Chowbotics develops robots for food service. The company’s first product, Sally the Salad Robot, creates custom salads that are ingredient driven, chef inspired, and robot delivered.

[video=youtube_share;81YyxrSudAc]https://youtu.be/81YyxrSudAc[/video]

SAN JOSE, Calif., March 9, 2017 /PRNewswire/ -- Food robotics company Chowbotics received $5 million of Series A funding from Techstars Ventures, Foundry Group, Galvanize Ventures and the Geekdom Fund. The company also announced a name change from Casabots to Chowbotics. Foundry Group is considered one of the leading hardware investors in the United States, with past investments in Fitbit, Makerbot, FormLabs, Sphero and Occipital. Techstars Ventures is considered a leading early stage investment firm, with seed investments in Twilio, Uber, SendGrid and Sphero.

"The use of robotics in food service is an exciting new area. We believe Chowbotics is the number one company in this emerging space and are thrilled to invest in its growth," says Jason Mendelson of The Foundry Group.
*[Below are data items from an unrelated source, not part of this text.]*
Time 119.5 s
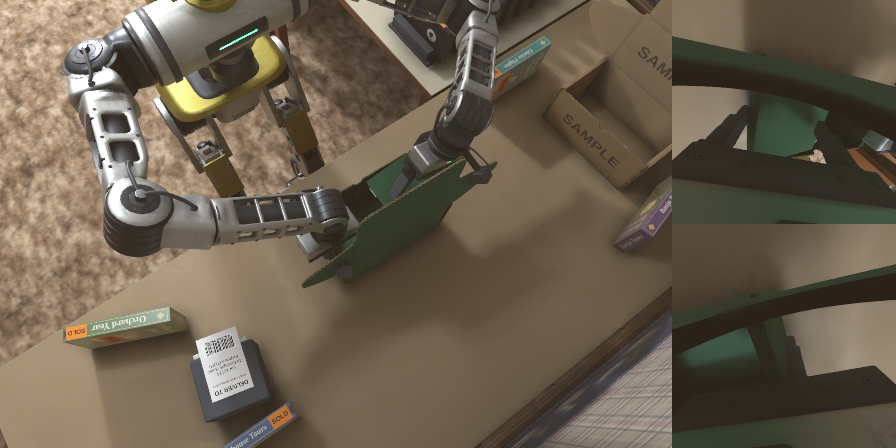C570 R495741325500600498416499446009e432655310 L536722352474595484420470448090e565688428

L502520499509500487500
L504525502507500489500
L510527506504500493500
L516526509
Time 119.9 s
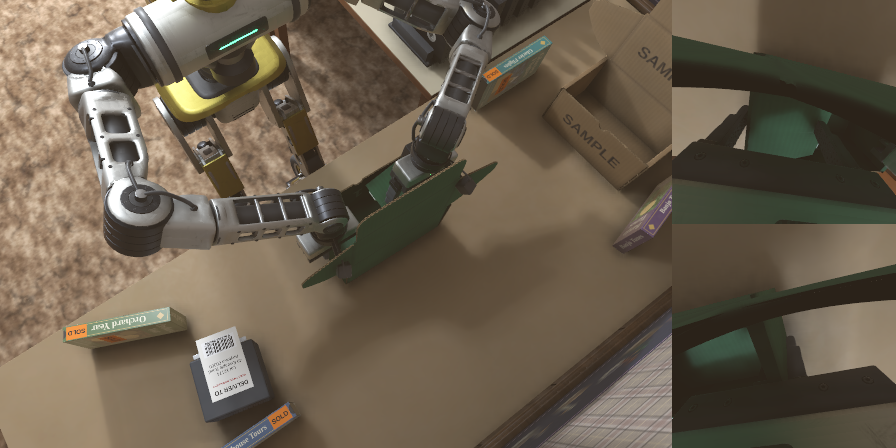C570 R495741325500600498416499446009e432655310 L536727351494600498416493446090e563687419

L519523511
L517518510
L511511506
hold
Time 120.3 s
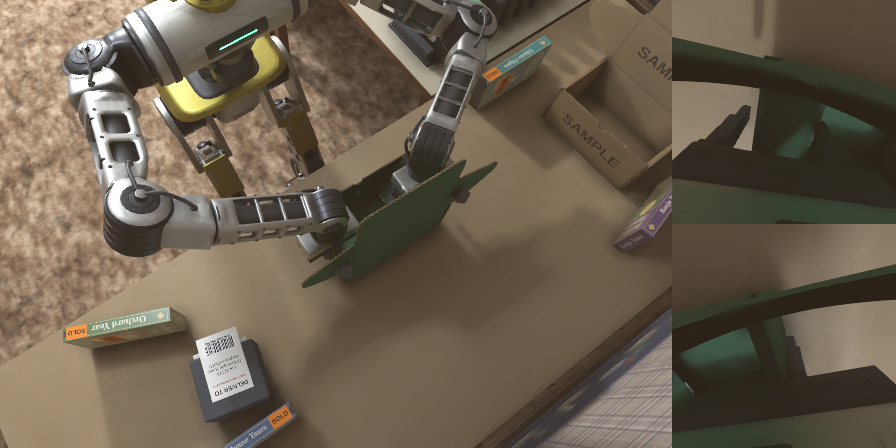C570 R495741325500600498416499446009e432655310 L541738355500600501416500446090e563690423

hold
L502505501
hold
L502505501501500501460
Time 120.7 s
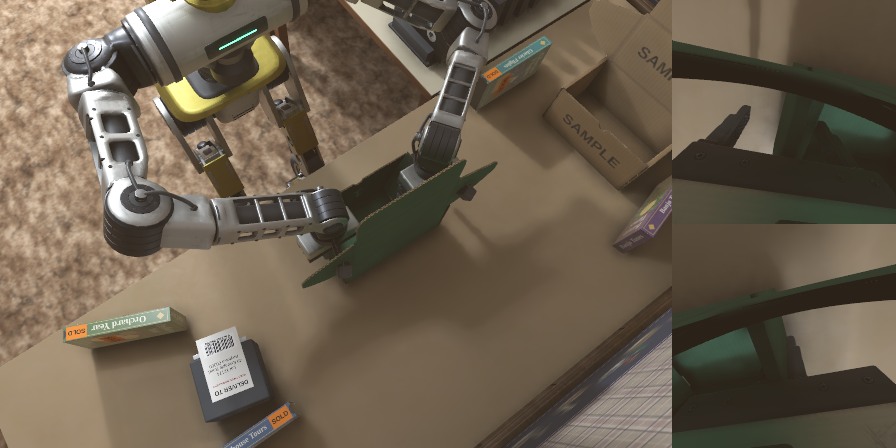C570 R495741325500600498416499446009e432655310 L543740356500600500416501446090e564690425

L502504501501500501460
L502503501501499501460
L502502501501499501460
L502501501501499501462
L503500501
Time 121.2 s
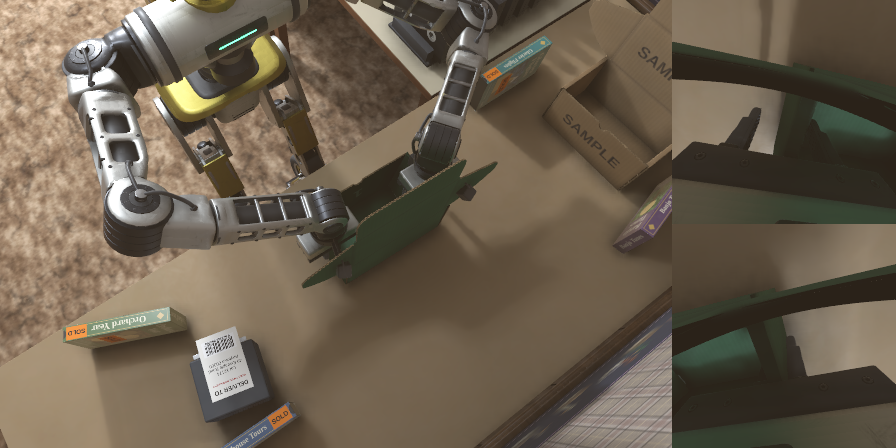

Chowbotics uses robots to solve several problems in food service including compromised cleanliness and inefficiency. It is targeting cafeterias, restaurants and hotels. Its first robot, Sally, offers fully-customized, fresh and healthy salads. Sally's proprietary technology dispenses measured quantities of more than 20 ingredients – refreshed daily – to create a ready-to-eat meal any time of day. The technology, with several patents pending, is also applicable to other cuisines, such as Mexican and Indian, and respective robots will follow.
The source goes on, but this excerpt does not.